Raine’s esthetician finished a final topcoat, and the two women began to pack their things.
Charlotte leaned over to whisper to Raine. “Do we tip or something?”
“All taken care of,” Raine whispered back. “Shall I ring for strawberries and champagne?”
“It’s still morning.”
“You’re on vacation. And you’re in Provence.” Raine grinned and hit a speed-dial button on the phone.
“At this rate, I may never leave,” Charlotte muttered, sighing and relaxing back into the soft lounger.
While Raine talked to the kitchen, Charlotte closed her eyes, letting the soft breeze caress her face and listening to the gentle hum of the cicadas fill in the background.
“Quick!” Raine’s elbow jolted Charlotte back to reality. “Take a look.”

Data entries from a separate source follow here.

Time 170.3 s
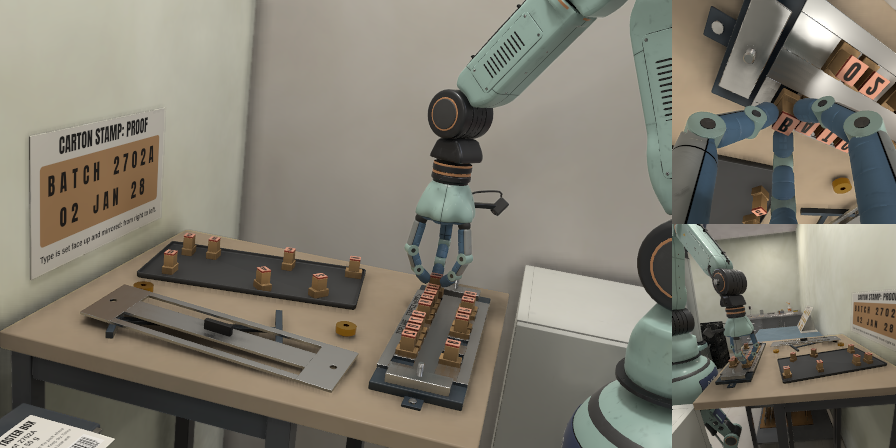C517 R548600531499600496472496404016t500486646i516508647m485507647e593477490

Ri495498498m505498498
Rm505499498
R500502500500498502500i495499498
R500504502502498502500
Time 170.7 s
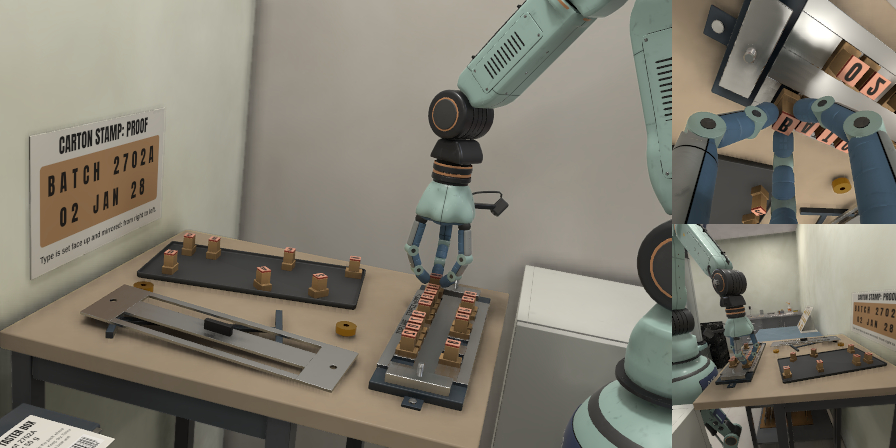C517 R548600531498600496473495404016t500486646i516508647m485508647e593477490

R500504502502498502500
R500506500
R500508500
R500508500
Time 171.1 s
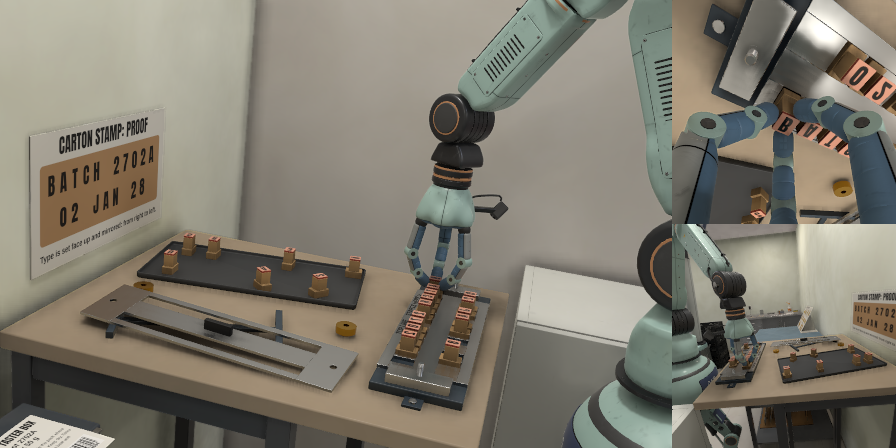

Charlotte blinked against the bright sunshine, scanning the lawn beyond the pool and coming to two male figures.
Alec. And he was dressed in bicycle shorts and a spandex shirt that clung to every sculpted muscle.
“Isn’t he the hottest thing you’ve ever seen?” asked Raine.

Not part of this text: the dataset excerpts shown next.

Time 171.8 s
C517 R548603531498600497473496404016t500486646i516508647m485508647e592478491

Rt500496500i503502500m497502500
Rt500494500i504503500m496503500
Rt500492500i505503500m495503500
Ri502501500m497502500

He was, but it seemed an odd thing for Raine to notice. “Alec?”
“Nooo.” Raine grimaced. “Kiefer. The guy with him.”
“Oh.” Charlotte hadn’t paid the least bit of attention to the slightly shorter man with short, sandy-blond hair striding down the brick pathway next to Alec.
“He’s our vice president,” Raine elaborated. “The girls in the office go ga-ga over him.”
“Sounds like you do, too.” Charlotte chuckled, watching the man named Kiefer saunter closer. He was probably six foot two. Though a slighter build than Alec, he was well muscled with an angular face, square jaw and an easy, self-confident stride.
“Don’t you dare say a word,” Raine warned.
“You don’t want to date an employee?” Charlotte asked, her gaze moving involuntarily to Alec. Now that was a gorgeous man. Everything about him moved in perfect symmetry.
“I don’t want him to think I’m one of his groupies,” Raine corrected.
“It’s that bad?”
“Just look at him,” Raine scoffed.
Charlotte glanced back for a split second. Sure, he was attractive enough. But she wasn’t sensing the animal magnetism she saw in Alec. If the girls in the office were going to go ga-ga, she would have thought Alec would be their target.
The two women halted their conversation as the men came within earshot. They stopped in front of the two loungers. Kiefer’s gaze swept Charlotte without sparing a single glance for Raine.
“This is your plain Jane?” Kiefer asked Alec, astonishment clear in his tone.
Charlotte shot Alec an exaggerated expression of offense. “I’m your what?”